I stood, holding onto a laminated countertop in the physical therapy office on my left leg. It pulsed angry, but I had grown used to the constant throb of pain. It ebbed and flowed and rushed and calmed, but pain was a companion to me. My first steps were taken while I held the arm of my therapist. She walked slowly and her arm upheld me.

Baby steps.

I was over forty and wanted to sprint through the recovery. I wanted to run a blur. I wanted to get on with it. But the it was this and the now required that I take small steps. In order to run, I needed to build muscle and relearn balance.

I practiced walking without a limp in the hallway of my house. Walker in front of me, walls on either side. Slow, painful steps, but necessary.

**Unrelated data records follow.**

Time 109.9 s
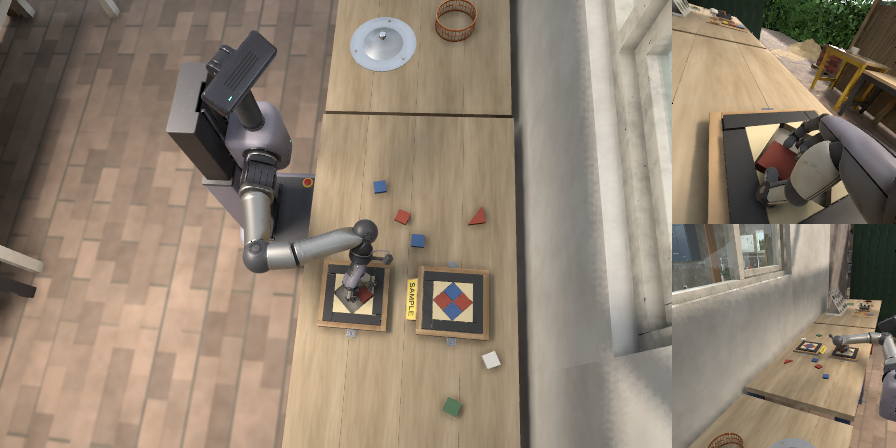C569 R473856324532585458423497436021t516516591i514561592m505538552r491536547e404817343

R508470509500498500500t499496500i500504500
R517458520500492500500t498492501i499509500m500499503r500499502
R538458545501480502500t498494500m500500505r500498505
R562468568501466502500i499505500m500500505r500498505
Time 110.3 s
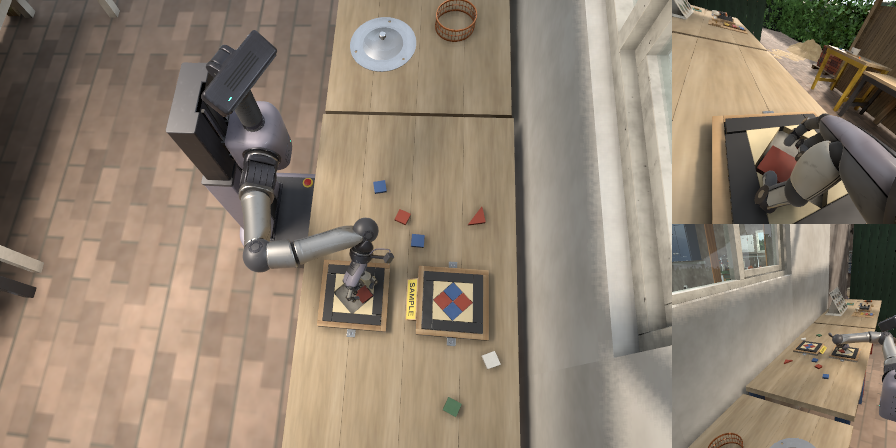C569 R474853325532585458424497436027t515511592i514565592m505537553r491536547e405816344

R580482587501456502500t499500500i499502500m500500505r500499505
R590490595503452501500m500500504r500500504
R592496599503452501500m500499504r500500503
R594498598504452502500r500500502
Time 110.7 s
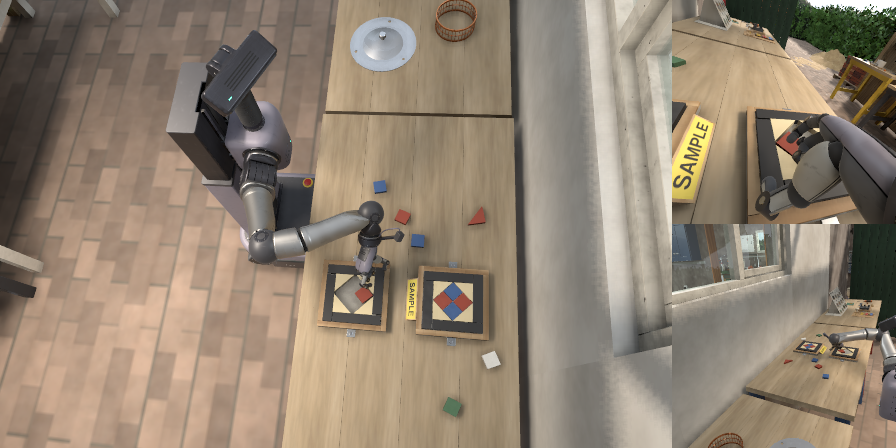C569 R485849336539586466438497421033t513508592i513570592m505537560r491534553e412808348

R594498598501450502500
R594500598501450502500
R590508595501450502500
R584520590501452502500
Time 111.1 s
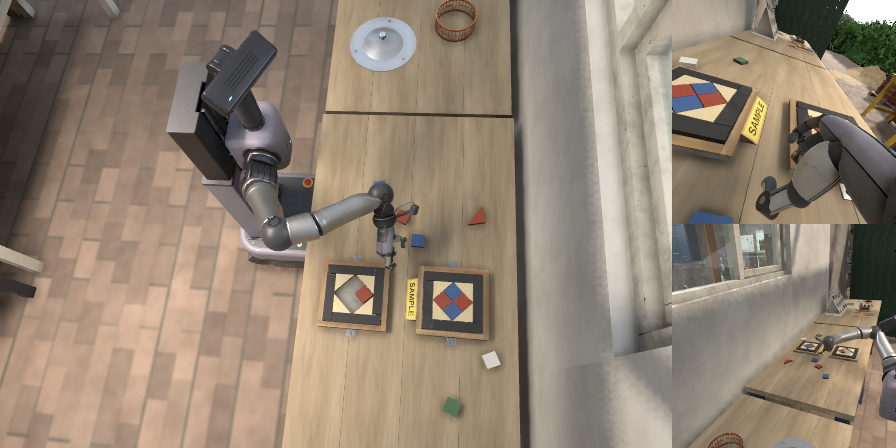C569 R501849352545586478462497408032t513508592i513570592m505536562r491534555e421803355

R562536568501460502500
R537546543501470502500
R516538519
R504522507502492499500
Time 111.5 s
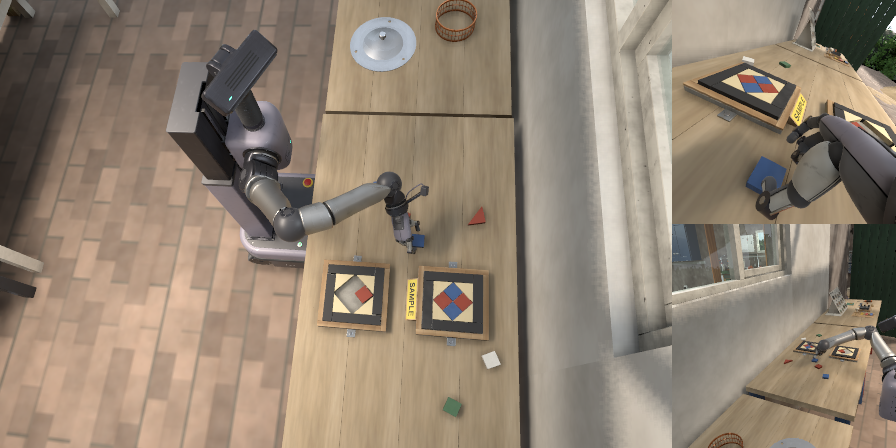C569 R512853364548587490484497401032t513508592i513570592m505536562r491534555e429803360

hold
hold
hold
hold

Now, if you didn’t know my recent history, there’d be no detection by my gait. I walk with the same stride and strength as before (I don’t yet trust myself to run much or jump, but walking is good!). The pain is sometimes absent, sometimes a whisper, but it doesn’t define the pace.

This is grace.

This is the second chance everyone talks about. Because when you learn to walk a life anew, in a certain victory, you’re still taking one step one after the other. A graced life looks like any other upon first glance, but once the scars are revealed and the story is told often through tears of remembrance, the truer strength is revealed. Because a graced life is a healed life and there will always be whispers of pain, always a memory of the rush of blood that throbbed through bone and flesh and nerves that shouted in excruciating agony. There will be days the gait is impaired, the limp is noticeable and all one can do is take a load off, get a little rest.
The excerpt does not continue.